In recent years, the Internet of Things (IoT) paradigm has gained much popularity due to its potential ability to integrate the physical world with the digital world. However, this digital revolution is driving an insatiable demand for wireless spectrum, leading the upcoming novel personal, social and industrial IoT applications competing for limited spectrum resources. One of the main challenges that may hinder the vision of IoT is the scarcity of radio spectrum. Therefore, in order to cope with the challenge of spectrum scarcity brought about by the unprecedented number of IoT devices, this paper proposes to integrate cognitive radio (CR) technology with the IoT paradigm (CR-IoTNet). The CR is realized as a promising solution to improve the spectrum utilization and alleviate the spectrum scarcity in wireless networks. In CR, spectrum sensing is widely recognized as a key technology that enables secondary users (SUs) to detect spectrum holes and have the opportunity to access unoccupied spectrum. The CR-IoTNet, which is composed of multiple primary user (PU) base-stations and SU devices as IoT smart objects, performs the joint spectrum sensing and optimal allocation of spectrum to the requesting SU-IoT devices in the network through an intelligent fusion center (IFC). Furthermore, we employ support vector machines (SVM) in CR-IoTNet, enabling it to learn and adapt to the changing network dynamics, and identify the PU spectrum usage based on the established multi-class $(J\times 6)$-D feature set. The performance of CR-IoTNet is evaluated across several key factors, where simulation results validate the efficacy of the proposed framework in achieving high reliable identification, classification and allocation of unoccupied frequency bands in PU spectrum, especially in key areas of low signal-to-noise ratio (SNR). In addition, the trained SVM classifier obtained 95.11% accuracy, with 92.67% true positive rate and 96.34% true negative rate in CR-IoTNet, reflecting the optimal allocation of PU nodes for spectrum access.

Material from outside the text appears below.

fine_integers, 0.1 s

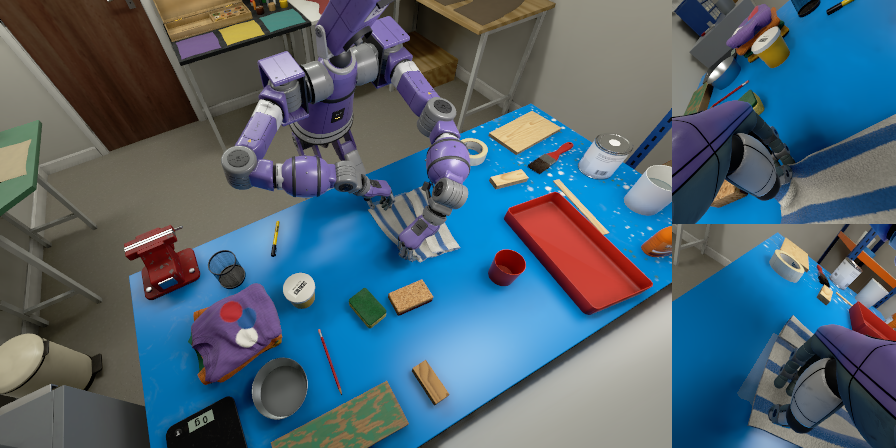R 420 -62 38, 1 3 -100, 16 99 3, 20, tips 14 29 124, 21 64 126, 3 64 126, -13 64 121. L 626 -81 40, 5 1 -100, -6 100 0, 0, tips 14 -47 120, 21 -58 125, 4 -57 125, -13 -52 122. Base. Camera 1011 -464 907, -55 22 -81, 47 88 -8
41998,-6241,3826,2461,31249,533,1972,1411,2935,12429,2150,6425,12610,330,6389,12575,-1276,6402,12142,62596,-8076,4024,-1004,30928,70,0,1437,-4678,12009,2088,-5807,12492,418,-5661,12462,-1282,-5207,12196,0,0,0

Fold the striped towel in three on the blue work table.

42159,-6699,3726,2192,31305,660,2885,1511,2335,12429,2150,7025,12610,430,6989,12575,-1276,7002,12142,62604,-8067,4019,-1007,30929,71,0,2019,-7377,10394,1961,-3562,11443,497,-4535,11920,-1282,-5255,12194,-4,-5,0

近年来，物联网（IoT）范式因其具有将物理世界与数字世界整合的潜在能力而广受欢迎。但是，这场数字革命正在推动对无线频谱的无限需求，从而导致即将到来的新型个人，社交和工业物联网应用争夺有限的频谱资源。可能阻碍物联网愿景的主要挑战之一是无线电频谱的匮乏。因此，为了应对物联网设备数量空前带来的频谱稀缺的挑战，本文提出将认知无线电（CR）技术与物联网范式（CR-IoTNet）集成在一起。CR被认为是一种有前途的解决方案，可以提高频谱利用率并减轻无线网络中的频谱稀缺性。在CR中 频谱感测被公认为是一项关键技术，可使次要用户（SU）能够检测频谱空洞并有机会访问未占用的频谱。由多个主要用户（PU）基站和SU设备作为IoT智能对象组成的CR-IoTNet通过智能融合执行联合频谱感知和频谱优化分配给网络中请求的SU-IoT设备中心（IFC）。此外，我们在CR-IoTNet中采用了支持向量机（SVM），使其能够学习和适应不断变化的网络动态，并根据已建立的多类别识别PU频谱使用情况 它由多个主要用户（PU）基站和SU设备作为IoT智能对象组成，它通过智能融合中心（IFC）进行联合频谱感知和频谱优化分配给网络中请求的SU-IoT设备。此外，我们在CR-IoTNet中采用了支持向量机（SVM），使其能够学习和适应不断变化的网络动态，并根据已建立的多类别识别PU频谱使用情况 它由多个主要用户（PU）基站和SU设备作为IoT智能对象组成，它通过智能融合中心（IFC）进行联合频谱感知和频谱优化分配给网络中请求的SU-IoT设备。此外，我们在CR-IoTNet中采用了支持向量机（SVM），使其能够学习和适应不断变化的网络动态，并根据已建立的多类别识别PU频谱使用情况$（Ĵ\times 6）$-D功能集。CR-IoTNet的性能在多个关键因素上进行了评估，其中仿真结果验证了所提出框架在实现PU频谱中未占用频段的高可靠识别，分类和分配方面的有效性，尤其是在信噪比低的关键领域。噪声比（SNR）。此外，训练有素的SVM分类器在CR-IoTNet中获得了95.11％的准确率，真实率为92.67％，真实阴性率为96.34％，反映了用于频谱访问的PU节点的最佳分配。